Когда он перебирал в воображении всю эту странную русскую кампанию, в которой не было выиграно ни одного сраженья, в которой в два месяца не взято ни знамен, ни пушек, ни корпусов войск, когда глядел на скрытно печальные лица окружающих и слушал донесения о том, что русские всё стоят, – страшное чувство, подобное чувству, испытываемому в сновидениях, охватывало его, и ему приходили в голову все несчастные случайности, могущие погубить его. Русские могли напасть на его левое крыло, могли разорвать его середину, шальное ядро могло убить его самого. Все это было возможно. В прежних сражениях своих он обдумывал только случайности успеха, теперь же бесчисленное количество несчастных случайностей представлялось ему, и он ожидал их всех. Да, это было как во сне, когда человеку представляется наступающий на него злодей, и человек во сне размахнулся и ударил своего злодея с тем страшным усилием, которое, он знает, должно уничтожить его, и чувствует, что рука его, бессильная и мягкая, падает, как тряпка, и ужас неотразимой погибели обхватывает беспомощного человека.
Известие о том, что русские атакуют левый фланг французской армии, возбудило в Наполеоне этот ужас. Он молча сидел под курганом на складном стуле, опустив голову и положив локти на колена. Бертье подошел к нему и предложил проехаться по линии, чтобы убедиться, в каком положении находилось дело.

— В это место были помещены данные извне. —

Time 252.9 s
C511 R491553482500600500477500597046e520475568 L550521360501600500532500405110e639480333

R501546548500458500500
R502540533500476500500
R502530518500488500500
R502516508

– Что? Что вы говорите? – сказал Наполеон. – Да, велите подать мне лошадь.
Он сел верхом и поехал к Семеновскому.
В медленно расходившемся пороховом дыме по всему тому пространству, по которому ехал Наполеон, – в лужах крови лежали лошади и люди, поодиночке и кучами. Подобного ужаса, такого количества убитых на таком малом пространстве никогда не видал еще и Наполеон, и никто из его генералов. Гул орудий, не перестававший десять часов сряду и измучивший ухо, придавал особенную значительность зрелищу (как музыка при живых картинах). Наполеон выехал на высоту Семеновского и сквозь дым увидал ряды людей в мундирах цветов, непривычных для его глаз. Это были русские.
Русские плотными рядами стояли позади Семеновского и кургана, и их орудия не переставая гудели и дымили по их линии. Сражения уже не было. Было продолжавшееся убийство, которое ни к чему не могло повести ни русских, ни французов. Наполеон остановил лошадь и впал опять в ту задумчивость, из которой вывел его Бертье; он не мог остановить того дела, которое делалось перед ним и вокруг него и которое считалось руководимым им и зависящим от него, и дело это ему в первый раз, вследствие неуспеха, представлялось ненужным и ужасным.